Internet ha rivoluzionato il mondo, è un dato di fatto. Ma nella società 2.0 sono molte le preoccupazioni che riguardano il suo utilizzo e le infinite possibilità offerte da questo strumento: eccessivo e incontrollato accesso ai siti porno, inaffidabilità delle informazioni reperite, anche in campo medico, diminuzione della capacità di concentrazione, dipendenza, depressione e via dicendo.
Ma avreste mai sospettato che il continuo utilizzo dei motori di ricerca stesse cambiando il nostro modo di imparare, ricordare e catalogare le cose? Uno studio americano della Columbia University di New York delinea i tratti di un futuro fatto di memorie collettive digitali e di persone con minori capacità mnemoniche.

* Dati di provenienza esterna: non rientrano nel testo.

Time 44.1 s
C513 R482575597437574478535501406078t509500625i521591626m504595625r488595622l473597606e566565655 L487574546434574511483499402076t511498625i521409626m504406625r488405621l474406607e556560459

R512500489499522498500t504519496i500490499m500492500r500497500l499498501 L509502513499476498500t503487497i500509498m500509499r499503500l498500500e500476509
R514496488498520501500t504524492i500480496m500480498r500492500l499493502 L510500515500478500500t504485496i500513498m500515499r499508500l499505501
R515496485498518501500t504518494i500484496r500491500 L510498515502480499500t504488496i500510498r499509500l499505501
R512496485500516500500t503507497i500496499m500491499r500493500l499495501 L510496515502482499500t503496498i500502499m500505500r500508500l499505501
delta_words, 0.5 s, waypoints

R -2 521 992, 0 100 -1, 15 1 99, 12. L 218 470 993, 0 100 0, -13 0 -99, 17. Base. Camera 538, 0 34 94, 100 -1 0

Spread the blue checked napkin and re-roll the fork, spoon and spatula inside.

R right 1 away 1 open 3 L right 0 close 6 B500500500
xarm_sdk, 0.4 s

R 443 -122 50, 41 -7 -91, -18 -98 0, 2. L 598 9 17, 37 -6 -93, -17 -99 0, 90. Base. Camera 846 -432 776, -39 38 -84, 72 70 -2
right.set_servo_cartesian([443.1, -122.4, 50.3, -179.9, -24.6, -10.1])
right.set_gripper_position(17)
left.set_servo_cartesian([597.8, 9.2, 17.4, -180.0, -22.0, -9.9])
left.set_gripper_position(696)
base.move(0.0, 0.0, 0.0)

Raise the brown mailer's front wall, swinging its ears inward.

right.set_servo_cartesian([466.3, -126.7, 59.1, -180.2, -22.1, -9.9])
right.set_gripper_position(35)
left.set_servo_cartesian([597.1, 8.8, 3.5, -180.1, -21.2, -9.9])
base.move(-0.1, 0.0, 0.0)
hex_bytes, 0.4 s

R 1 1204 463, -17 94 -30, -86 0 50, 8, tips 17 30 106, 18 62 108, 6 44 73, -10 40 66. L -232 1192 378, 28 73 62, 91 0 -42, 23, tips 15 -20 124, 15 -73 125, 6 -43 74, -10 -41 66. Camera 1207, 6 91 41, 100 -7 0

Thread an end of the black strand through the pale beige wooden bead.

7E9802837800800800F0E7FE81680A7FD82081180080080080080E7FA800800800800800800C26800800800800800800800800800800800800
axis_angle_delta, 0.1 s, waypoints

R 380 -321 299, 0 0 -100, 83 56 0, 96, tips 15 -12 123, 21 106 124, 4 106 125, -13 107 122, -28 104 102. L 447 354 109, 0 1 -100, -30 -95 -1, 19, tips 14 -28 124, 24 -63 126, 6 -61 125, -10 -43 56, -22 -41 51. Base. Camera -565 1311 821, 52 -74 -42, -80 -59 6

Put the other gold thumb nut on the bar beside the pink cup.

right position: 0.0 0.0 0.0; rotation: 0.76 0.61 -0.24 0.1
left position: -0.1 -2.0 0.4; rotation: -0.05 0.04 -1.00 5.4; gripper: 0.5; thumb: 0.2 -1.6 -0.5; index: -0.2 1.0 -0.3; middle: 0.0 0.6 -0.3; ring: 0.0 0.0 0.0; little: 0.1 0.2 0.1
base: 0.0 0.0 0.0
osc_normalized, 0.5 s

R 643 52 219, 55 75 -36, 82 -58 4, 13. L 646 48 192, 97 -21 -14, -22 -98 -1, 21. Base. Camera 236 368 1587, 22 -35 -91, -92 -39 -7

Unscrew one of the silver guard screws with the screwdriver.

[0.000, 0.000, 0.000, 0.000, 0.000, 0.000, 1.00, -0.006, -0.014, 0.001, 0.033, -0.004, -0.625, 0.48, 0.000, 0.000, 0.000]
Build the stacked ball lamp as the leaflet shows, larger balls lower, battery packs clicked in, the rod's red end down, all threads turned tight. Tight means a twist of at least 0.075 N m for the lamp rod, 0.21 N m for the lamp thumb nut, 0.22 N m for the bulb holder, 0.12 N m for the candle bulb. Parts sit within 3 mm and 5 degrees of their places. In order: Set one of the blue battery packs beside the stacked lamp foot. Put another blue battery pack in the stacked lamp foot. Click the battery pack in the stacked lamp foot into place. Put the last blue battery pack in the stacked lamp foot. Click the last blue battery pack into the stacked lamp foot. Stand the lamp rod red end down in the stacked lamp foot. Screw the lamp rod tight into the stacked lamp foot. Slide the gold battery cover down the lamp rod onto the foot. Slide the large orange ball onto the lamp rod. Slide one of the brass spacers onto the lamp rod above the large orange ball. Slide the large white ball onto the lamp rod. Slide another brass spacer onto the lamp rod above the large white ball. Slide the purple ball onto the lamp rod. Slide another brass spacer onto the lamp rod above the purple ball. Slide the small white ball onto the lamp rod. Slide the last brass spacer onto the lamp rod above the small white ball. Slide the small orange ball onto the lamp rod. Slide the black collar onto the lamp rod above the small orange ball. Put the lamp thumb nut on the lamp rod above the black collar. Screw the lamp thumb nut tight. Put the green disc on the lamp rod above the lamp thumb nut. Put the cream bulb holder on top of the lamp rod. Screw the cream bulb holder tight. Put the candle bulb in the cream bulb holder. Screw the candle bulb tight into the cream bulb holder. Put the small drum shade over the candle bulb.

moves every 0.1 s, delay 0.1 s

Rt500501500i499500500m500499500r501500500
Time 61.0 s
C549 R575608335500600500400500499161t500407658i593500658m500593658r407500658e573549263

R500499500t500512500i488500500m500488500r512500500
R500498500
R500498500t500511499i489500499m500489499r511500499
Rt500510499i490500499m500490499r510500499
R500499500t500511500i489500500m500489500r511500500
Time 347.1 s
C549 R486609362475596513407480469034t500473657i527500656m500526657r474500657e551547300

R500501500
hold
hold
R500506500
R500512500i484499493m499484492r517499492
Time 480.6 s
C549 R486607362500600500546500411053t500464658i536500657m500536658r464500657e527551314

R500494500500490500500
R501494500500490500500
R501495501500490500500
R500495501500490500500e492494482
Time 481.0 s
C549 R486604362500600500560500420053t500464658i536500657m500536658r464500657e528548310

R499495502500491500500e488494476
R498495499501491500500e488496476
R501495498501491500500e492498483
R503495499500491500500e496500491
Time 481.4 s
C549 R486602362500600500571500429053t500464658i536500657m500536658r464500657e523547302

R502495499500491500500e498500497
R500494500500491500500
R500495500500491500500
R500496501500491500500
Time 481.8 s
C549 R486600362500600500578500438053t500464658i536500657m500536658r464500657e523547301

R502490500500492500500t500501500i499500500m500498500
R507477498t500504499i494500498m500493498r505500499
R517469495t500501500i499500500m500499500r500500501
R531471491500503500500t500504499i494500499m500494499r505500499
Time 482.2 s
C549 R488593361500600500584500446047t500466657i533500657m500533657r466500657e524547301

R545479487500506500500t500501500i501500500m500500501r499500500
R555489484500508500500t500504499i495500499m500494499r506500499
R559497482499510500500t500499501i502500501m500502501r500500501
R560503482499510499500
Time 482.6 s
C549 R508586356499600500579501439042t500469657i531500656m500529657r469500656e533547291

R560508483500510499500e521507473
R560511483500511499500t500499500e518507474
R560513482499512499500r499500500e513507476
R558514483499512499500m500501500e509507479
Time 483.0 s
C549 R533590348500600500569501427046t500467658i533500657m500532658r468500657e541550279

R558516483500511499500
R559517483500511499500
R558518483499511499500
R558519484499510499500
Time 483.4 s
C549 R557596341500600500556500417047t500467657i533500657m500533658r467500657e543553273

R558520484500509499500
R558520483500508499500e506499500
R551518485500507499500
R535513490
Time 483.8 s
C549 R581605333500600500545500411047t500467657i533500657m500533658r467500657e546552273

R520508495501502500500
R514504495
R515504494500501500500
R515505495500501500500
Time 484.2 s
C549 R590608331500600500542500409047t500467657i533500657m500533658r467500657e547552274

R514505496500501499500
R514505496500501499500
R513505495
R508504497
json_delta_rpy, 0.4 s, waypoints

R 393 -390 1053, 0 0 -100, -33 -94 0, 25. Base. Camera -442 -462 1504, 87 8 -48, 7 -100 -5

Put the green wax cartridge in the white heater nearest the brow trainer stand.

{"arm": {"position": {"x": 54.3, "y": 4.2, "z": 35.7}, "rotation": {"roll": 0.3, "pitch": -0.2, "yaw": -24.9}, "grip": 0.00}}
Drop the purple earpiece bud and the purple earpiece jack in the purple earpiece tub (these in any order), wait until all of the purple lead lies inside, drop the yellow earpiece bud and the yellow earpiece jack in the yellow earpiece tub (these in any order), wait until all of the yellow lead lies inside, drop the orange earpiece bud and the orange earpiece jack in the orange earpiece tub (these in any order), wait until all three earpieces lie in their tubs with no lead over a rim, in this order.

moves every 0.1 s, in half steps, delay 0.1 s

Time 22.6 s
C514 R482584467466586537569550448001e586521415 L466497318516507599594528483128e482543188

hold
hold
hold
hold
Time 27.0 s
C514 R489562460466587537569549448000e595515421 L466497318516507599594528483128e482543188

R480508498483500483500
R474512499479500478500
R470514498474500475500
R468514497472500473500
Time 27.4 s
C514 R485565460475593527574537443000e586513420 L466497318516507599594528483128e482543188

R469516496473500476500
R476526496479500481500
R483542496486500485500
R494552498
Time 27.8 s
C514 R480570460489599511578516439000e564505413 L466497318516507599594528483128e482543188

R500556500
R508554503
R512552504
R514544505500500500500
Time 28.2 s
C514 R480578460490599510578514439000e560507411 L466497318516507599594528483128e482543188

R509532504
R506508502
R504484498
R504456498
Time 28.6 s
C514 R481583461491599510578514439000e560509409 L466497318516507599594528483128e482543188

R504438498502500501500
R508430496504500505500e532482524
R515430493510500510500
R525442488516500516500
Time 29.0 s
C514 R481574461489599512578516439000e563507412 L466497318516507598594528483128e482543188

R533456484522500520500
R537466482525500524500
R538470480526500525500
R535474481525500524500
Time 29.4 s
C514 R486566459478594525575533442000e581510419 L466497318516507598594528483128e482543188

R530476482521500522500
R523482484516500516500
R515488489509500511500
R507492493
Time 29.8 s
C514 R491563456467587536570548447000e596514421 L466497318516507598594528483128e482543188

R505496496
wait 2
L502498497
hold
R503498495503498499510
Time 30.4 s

La ricerca, pubblicata su Science, ha coinvolto gruppi di studenti universitari in vari esperimenti, volti a capire in che modo l’uso di Internet abbia modificato le nostre capacità mnemoniche, riscontrando, ad esempio, che tanto più le domande erano attinenti a termini legati a Internet, quanto più i ragazzi si dimostravano lenti e inefficaci nelle risposte. Nel caso di parole estranee alla rete, come “nike” o “target”, invece, gli studenti risultavano più rapidi e preparati.
“Internet è un’interfaccia; ha reso il nostro sistema di memoria transattiva molto più connesso con cose a cui non avremmo avuto accesso in altra maniera – spiega Betsy Sparrow, autrice della ricerca, – facciamo sempre più affidamento su di esso, ma abbiamo anche accesso a molte più informazioni”.
La rete sta diventando, insomma, una sorta di memoria collettiva esterna al nostro cervello. Comoda e utile, certo, ma a quale prezzo?